When heart disease deaths are viewed for the total population, they do indeed appear to increase. Some people like to take graphs showing increases in overall heart disease deaths, and overlay them with any other variable of choice, such as vegetable oil consumption, to suggest a causal relationship between the two. This is incorrect at best, and deliberately misleading at worst.
When heart disease deaths are calculated as a rate, for example per 100,000 people, rates of heart disease deaths have been dropping for decades. Heart disease deaths have decreased by approximately 72% between 1950 and 2018, and rates of premature death among younger individuals aged 25-64 years have similarly declined by 70% since 1968. CDC 2018 Ritchey 2020 In other words, the observed “increase” is simply due to overall population growth, whereas rates of heart disease deaths are not actually increasing. They are going down.
In addition, the fewer people die from heart disease complications, the more people will remain alive with heart disease present. This may result in an increase in the overall prevalence of heart disease in the living population, while rates of heart disease deaths decline.

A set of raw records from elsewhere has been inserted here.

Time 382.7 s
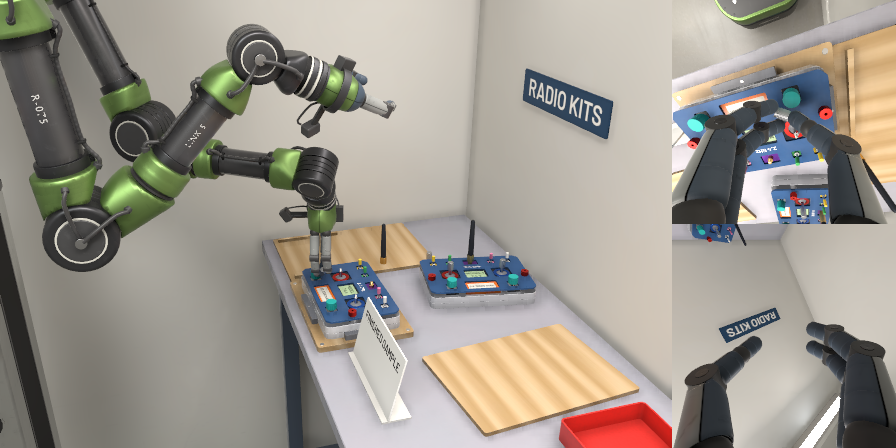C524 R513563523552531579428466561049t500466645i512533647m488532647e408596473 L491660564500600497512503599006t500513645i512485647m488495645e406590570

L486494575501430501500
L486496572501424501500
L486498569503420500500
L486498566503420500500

We are having successes treating heart disease using the methods detailed in this series of articles. Lowering blood lipids, among other interventions, lowers the risk of cardiovascular disease. This can be accomplished by lifestyle adjustments or medications and both can be very helpful in this regard.
Bottom Line: When heart disease deaths are viewed for the total population, they do indeed appear to increase. This fails to account for the effects of a growing population. When heart disease deaths are calculated as a rate, for example per 100,000 people, rates of heart disease deaths have been dropping steadily for decades.